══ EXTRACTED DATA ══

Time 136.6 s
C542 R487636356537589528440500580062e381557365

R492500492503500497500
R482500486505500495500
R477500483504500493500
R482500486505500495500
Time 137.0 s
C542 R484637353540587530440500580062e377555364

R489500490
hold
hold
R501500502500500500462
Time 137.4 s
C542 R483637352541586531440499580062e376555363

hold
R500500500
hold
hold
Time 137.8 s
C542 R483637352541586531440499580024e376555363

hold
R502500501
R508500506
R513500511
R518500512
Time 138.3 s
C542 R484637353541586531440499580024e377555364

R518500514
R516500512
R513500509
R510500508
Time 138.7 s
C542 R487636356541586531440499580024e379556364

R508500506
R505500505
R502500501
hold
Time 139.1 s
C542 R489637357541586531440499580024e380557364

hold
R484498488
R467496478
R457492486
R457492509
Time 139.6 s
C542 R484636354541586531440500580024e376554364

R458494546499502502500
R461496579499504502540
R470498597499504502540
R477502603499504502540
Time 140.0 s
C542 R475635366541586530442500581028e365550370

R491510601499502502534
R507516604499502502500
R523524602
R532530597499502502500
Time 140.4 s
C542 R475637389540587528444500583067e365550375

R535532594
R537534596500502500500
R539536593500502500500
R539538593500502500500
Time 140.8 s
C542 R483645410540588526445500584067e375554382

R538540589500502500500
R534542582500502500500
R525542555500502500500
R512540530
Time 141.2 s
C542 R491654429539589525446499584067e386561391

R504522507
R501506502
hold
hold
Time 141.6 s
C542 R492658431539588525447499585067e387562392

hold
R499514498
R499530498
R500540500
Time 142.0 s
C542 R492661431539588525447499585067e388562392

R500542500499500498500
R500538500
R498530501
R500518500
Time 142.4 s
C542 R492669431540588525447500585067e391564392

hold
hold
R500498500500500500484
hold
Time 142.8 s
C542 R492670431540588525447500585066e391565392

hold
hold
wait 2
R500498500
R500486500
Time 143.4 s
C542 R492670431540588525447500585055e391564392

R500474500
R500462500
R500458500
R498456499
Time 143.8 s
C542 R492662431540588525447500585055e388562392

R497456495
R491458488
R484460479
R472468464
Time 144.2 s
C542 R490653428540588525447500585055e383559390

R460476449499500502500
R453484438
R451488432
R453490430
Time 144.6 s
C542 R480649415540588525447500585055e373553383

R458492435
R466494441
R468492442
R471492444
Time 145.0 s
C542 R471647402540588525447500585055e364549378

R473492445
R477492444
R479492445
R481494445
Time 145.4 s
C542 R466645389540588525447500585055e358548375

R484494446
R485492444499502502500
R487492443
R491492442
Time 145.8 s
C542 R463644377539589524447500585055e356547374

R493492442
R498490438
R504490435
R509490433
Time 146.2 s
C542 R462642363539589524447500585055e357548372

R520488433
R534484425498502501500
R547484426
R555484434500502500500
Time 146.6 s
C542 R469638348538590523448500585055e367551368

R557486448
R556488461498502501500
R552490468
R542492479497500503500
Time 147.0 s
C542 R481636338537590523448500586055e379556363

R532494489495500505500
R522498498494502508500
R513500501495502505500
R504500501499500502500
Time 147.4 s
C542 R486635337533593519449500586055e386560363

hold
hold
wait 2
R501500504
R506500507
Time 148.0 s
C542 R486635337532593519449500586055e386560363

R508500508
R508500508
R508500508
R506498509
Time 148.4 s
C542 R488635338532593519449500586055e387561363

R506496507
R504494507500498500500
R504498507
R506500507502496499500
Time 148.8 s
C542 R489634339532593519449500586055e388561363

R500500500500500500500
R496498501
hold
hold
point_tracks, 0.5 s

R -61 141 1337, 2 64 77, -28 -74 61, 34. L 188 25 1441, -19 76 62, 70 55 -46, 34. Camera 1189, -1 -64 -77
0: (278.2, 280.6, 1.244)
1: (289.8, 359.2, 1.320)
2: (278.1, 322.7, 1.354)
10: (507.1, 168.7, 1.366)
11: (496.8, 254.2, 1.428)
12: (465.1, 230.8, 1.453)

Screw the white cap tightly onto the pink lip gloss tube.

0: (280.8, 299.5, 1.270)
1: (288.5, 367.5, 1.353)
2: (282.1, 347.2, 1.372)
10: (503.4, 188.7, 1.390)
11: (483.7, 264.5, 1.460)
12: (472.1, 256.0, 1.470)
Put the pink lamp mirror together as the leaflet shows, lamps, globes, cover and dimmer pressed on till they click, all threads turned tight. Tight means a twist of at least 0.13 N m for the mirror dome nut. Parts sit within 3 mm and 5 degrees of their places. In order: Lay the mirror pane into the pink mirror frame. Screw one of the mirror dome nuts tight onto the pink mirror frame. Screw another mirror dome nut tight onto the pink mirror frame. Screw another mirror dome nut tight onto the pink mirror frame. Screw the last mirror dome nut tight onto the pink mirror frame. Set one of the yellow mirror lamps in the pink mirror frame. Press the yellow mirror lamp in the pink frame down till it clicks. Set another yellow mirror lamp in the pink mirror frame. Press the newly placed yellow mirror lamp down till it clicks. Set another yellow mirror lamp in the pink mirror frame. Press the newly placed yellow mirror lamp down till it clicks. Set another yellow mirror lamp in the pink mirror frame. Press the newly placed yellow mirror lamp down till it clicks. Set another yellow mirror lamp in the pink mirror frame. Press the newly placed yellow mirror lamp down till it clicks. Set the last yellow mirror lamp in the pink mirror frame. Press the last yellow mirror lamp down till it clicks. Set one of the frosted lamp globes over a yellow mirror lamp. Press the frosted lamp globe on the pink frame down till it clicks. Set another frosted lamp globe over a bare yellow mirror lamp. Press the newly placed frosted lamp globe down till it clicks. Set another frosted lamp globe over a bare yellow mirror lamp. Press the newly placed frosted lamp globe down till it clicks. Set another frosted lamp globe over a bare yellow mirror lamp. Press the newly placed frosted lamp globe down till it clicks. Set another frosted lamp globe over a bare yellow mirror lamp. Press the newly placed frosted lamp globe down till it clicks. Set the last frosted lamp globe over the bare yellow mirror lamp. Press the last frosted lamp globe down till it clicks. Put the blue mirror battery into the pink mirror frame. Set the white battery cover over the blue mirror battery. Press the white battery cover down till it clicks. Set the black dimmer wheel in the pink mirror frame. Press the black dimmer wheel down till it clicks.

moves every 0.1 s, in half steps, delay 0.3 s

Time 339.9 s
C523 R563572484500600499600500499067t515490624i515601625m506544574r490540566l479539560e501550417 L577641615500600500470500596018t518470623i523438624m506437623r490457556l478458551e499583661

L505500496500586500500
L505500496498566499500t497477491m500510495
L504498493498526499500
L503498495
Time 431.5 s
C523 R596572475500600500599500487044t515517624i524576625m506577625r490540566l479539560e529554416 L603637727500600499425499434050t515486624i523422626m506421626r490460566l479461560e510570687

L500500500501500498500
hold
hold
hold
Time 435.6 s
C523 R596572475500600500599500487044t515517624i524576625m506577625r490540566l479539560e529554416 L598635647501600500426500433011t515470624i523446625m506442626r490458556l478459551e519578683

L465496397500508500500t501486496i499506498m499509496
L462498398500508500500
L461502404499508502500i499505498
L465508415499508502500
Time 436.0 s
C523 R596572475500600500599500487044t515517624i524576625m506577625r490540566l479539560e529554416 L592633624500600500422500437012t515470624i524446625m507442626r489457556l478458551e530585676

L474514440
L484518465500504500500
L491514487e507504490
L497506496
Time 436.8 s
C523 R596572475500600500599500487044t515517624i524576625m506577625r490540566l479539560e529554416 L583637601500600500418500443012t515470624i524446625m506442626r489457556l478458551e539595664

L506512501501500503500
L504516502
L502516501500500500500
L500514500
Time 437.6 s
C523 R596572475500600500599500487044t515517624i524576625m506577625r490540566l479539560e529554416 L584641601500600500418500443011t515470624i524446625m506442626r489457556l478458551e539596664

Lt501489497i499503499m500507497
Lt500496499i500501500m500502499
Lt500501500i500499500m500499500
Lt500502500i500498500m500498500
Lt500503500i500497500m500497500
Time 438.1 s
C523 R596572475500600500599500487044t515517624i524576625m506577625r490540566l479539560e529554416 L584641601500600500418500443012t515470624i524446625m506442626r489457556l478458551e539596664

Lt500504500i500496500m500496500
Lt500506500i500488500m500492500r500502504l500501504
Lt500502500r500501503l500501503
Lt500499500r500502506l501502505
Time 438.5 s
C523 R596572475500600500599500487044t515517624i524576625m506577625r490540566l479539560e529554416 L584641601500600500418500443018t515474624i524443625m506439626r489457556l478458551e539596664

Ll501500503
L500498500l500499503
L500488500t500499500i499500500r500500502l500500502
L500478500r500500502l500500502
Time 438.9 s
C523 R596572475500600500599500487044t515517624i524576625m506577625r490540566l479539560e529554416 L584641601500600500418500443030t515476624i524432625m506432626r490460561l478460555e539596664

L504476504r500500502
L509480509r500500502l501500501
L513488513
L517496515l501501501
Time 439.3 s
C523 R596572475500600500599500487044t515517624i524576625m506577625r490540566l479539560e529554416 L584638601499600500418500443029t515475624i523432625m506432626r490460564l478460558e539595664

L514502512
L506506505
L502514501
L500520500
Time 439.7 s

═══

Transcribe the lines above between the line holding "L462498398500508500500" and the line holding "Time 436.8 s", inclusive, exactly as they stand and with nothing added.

L462498398500508500500
L461502404499508502500i499505498
L465508415499508502500
Time 436.0 s
C523 R596572475500600500599500487044t515517624i524576625m506577625r490540566l479539560e529554416 L592633624500600500422500437012t515470624i524446625m507442626r489457556l478458551e530585676

L474514440
L484518465500504500500
L491514487e507504490
L497506496
Time 436.8 s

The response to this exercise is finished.